Starting to feel queasy, she switched her focus to her new day-to-day. She relived how it had felt to see Eudo’s beta-release go live. She mentally traced the exponential curve of their sign-up figures. She reminded herself of the members who said that visiting the site was the hi
ghlight of their morning. She recalled the deals she had calmly brokered in roomfuls of men. And yes, damn it, she thought about the parties, the new wardrobe, the sight of her retouched face on the front cover of Flair. Slowly, Alex felt a warm swell of conviction spread through her chest. The change she’d undergone recently – no, the change she’d made happen – might be hard for her parents to understand. But she knew it was authentic, because it was, quite simply, working. It was making that amazing life, the one she’d daydreamed about so ineffectually for so many years, finally come true.

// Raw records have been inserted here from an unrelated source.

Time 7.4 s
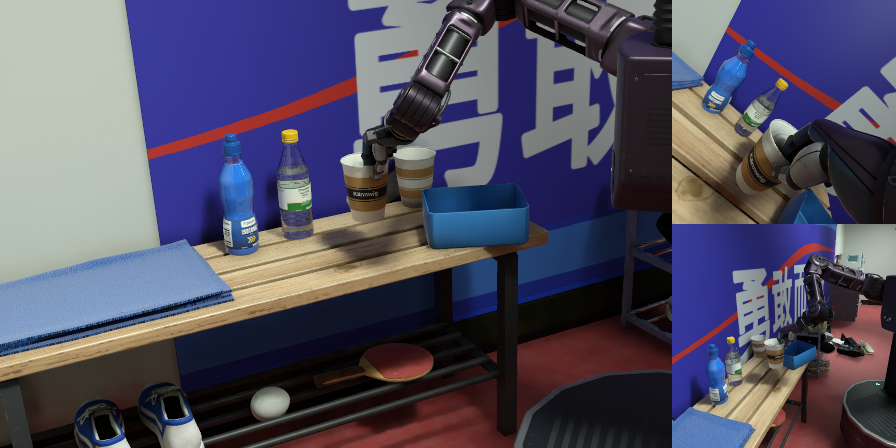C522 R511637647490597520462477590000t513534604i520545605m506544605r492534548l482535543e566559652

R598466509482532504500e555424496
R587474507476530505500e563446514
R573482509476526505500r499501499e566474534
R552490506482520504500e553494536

‘Committing my whole heart to Eudo is exactly what broke the cycle, Mum,’ she said. ‘It’s like my life coach, Chloe, says: you can only become the person you’re truly capable of being if you unleash all your secret power.’
‘Darling.’ Liz raised her eyebrows. ‘Life coach? And she sounds a lot like Margaret O’C from the Baptist Church.’
Alex gave her mother a calm smile. ‘I know it can be hard to understand,’ she said. ‘Chloe warned me that an empowered attitude can be very threatening. English people, in particular, hate it when someone approaches their vocation in a wholehearted way. But Dad gets it, don’t you, Dad?’ Alex shot her father a look of appeal, but her father was still staring at her with that unreadable frown.
Her mother’s eyebrows had all but disappeared into her hairline. ‘All I’m trying to say, darling,’ she said, ‘is that you seem to have changed so very much in such a short time. It reminds me of that summer you were eleven, when you moved to St J’s. All of a sudden my happy little girl seemed to turn into this miserable shadow overnight. It seemed so dramatic. So abrupt. Oh, of course, back then a lot of it would have been hormones, the pressure of a new school, but I can’t help but be reminded of it now. I’m worried about you, that’s all.’